The 2025 tokens experience a significant decline: out of 118 issuances, 100 are in loss. Where is the problem?
Source: Yellow Original Title: The Great Collapse of 2025 Tokens: 100 of 118 Launches in the Red, What Went Wrong?
Original Link: Most tokens launched in 2025 are trading well below their opening valuation, indicating a challenging year for new crypto issuances and sustained pressure on post-TGE performance.
According to Memento Research’s analysis of 118 Token Generation Events (TGEs), 84.7%, or 100 tokens, are currently valued below their initial Fully Diluted Valuation (FDV), comparing opening FDV with current FDV.
Only 18 tokens have trading prices equal to or higher than their issuance valuation, highlighting the significant decline among the token groups launched this year.
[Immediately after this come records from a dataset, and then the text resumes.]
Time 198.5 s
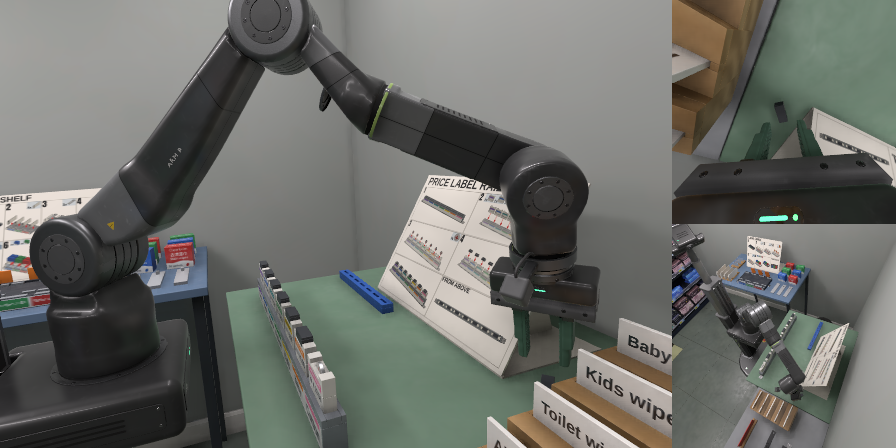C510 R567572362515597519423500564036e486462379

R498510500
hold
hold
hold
The data points to a widespread weakness rather than isolated poor performance, with losses distributed across various sectors, issuance sizes, and distribution models.
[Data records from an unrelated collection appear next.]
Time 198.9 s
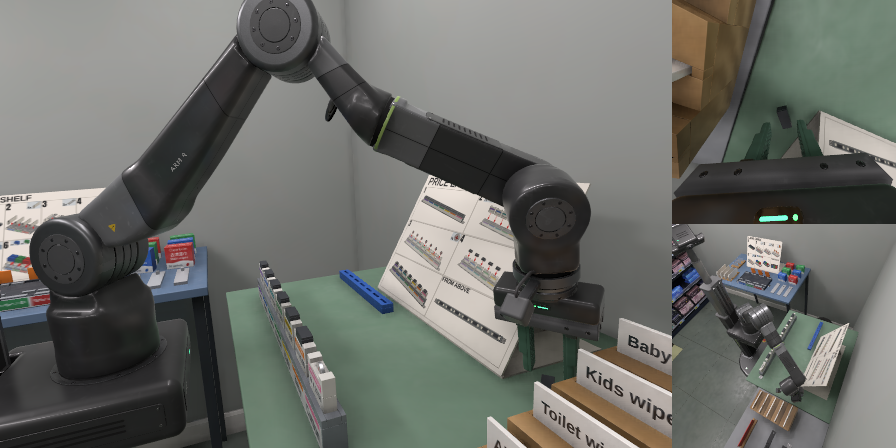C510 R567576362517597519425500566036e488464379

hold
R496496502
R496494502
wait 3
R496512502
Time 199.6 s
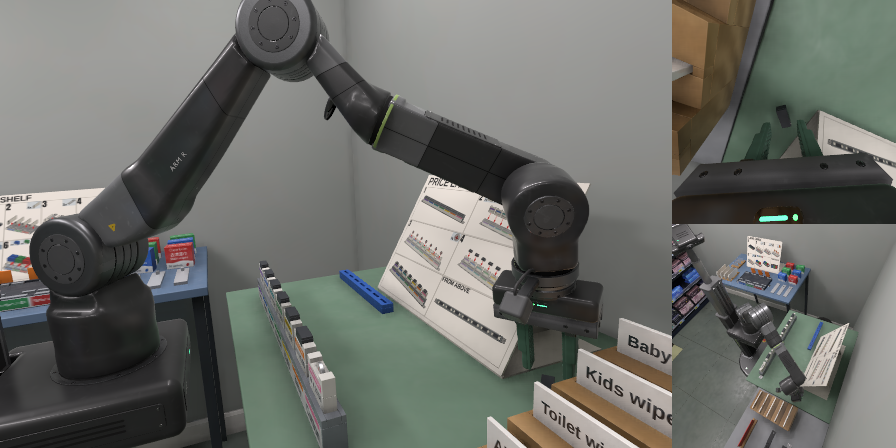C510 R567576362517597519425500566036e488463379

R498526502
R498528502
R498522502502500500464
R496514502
Only a Few Tokens Surpass Issuance Valuation
Despite the overall decline, a few tokens have significantly exceeded their issuance valuation.
The best performer in the dataset is Aster (ASTER), whose FDV has increased by over 740% compared to the initial valuation.
Yooldo Games (ESPORTS) follows closely, with an FDV increase of over 530%, and Humanity (HUMANITY) ranks third, with an increase of over 320%.
These outstanding returns stand in stark contrast to the rest of the dataset, where such levels of return are rarely seen.
Overall, they represent exceptions within the market, where most tokens failed to maintain their initial prices.
Deep Losses Dominate the Bottom of the Rankings
At the other end of the spectrum, several well-known issuances suffered severe declines.
Syndicate (SYND) performed the worst, with an FDV more than 93% below its issuance level.
Animecoin (ANIME) and Berachain (BERA) follow closely, each with FDV drops exceeding 93%.
Losses are concentrated near the bottom, indicating that post-issuance selling pressure and valuation compression are ongoing rather than isolated, affecting both highly anticipated and smaller-scale tokens.
FDV Compression Reflects Valuation Reassessment
By focusing on Fully Diluted Valuation rather than spot market cap, the dataset captures how expectations regarding future supply and long-term token economics have changed since issuance.
The wide disparity between initial FDV and current FDV suggests a reassessment of the assumptions embedded in the TGE price.
As new tokens continue to enter the market throughout the year, the data indicates that supply expansion has outpaced sustained investor demand, contributing to the observed strong re-pricing in most issuances.
Data Highlights a Challenging Year in 2025
The results underscore how difficult 2025 has been for token issuers and early investors.
Over four-fifths of tokens are trading below their initial valuation, pointing to a market environment where issuance prices struggle to hold in the secondary market.
While a few tokens have delivered extraordinary returns, they remain exceptions, and the year is marked by generally poor post-TGE performance.